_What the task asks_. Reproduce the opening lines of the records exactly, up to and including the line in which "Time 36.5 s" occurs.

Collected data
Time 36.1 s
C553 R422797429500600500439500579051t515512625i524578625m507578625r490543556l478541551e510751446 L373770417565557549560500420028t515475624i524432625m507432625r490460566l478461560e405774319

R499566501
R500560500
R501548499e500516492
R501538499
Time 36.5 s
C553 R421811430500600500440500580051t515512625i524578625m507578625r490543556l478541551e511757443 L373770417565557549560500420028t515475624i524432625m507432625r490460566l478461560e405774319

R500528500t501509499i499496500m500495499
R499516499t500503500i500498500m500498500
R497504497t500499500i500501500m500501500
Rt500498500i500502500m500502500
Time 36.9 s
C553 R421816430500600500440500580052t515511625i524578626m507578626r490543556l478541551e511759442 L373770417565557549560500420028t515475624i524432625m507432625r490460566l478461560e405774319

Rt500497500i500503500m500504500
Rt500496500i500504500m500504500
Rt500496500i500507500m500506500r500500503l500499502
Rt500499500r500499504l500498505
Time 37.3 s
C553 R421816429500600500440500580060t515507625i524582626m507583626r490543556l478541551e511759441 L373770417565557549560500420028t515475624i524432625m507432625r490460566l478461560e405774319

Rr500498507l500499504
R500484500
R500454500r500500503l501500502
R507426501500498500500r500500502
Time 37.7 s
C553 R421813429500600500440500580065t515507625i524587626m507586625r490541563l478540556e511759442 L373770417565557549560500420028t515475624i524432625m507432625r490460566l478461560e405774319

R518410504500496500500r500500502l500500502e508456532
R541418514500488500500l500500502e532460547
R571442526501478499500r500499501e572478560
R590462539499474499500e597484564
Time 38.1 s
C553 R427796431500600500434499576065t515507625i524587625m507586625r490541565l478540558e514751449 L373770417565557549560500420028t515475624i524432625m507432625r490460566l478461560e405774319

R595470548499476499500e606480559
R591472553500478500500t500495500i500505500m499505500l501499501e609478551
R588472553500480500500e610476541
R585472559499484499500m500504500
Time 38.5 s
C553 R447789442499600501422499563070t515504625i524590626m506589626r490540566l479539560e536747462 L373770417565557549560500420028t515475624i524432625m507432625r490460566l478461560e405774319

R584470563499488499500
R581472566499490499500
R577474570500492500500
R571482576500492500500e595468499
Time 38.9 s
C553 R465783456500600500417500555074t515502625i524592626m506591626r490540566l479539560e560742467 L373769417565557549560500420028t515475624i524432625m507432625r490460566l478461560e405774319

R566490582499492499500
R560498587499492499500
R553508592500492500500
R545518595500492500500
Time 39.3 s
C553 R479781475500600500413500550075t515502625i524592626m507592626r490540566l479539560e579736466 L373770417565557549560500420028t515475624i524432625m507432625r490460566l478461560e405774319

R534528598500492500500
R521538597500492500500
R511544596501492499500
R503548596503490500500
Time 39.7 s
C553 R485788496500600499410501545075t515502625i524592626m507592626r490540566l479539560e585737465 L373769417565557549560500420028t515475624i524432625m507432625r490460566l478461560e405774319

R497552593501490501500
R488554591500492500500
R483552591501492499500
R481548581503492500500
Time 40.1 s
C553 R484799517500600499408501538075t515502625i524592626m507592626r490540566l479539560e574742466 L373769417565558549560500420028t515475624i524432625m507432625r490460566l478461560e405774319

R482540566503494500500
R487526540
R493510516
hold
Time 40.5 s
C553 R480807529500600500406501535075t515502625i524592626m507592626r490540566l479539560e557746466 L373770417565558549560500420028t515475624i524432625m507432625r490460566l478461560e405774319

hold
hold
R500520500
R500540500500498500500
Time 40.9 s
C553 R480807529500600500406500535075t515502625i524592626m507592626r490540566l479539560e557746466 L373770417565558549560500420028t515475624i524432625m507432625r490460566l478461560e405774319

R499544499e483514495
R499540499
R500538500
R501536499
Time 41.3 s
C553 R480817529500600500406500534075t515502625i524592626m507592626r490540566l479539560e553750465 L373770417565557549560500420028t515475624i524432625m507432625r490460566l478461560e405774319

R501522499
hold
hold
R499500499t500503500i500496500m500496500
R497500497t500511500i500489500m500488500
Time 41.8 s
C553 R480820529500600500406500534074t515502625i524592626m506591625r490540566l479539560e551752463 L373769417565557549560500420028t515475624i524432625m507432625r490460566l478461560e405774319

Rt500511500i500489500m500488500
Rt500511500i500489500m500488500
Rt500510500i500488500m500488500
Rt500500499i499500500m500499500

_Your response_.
Time 36.1 s
C553 R422797429500600500439500579051t515512625i524578625m507578625r490543556l478541551e510751446 L373770417565557549560500420028t515475624i524432625m507432625r490460566l478461560e405774319

R499566501
R500560500
R501548499e500516492
R501538499
Time 36.5 s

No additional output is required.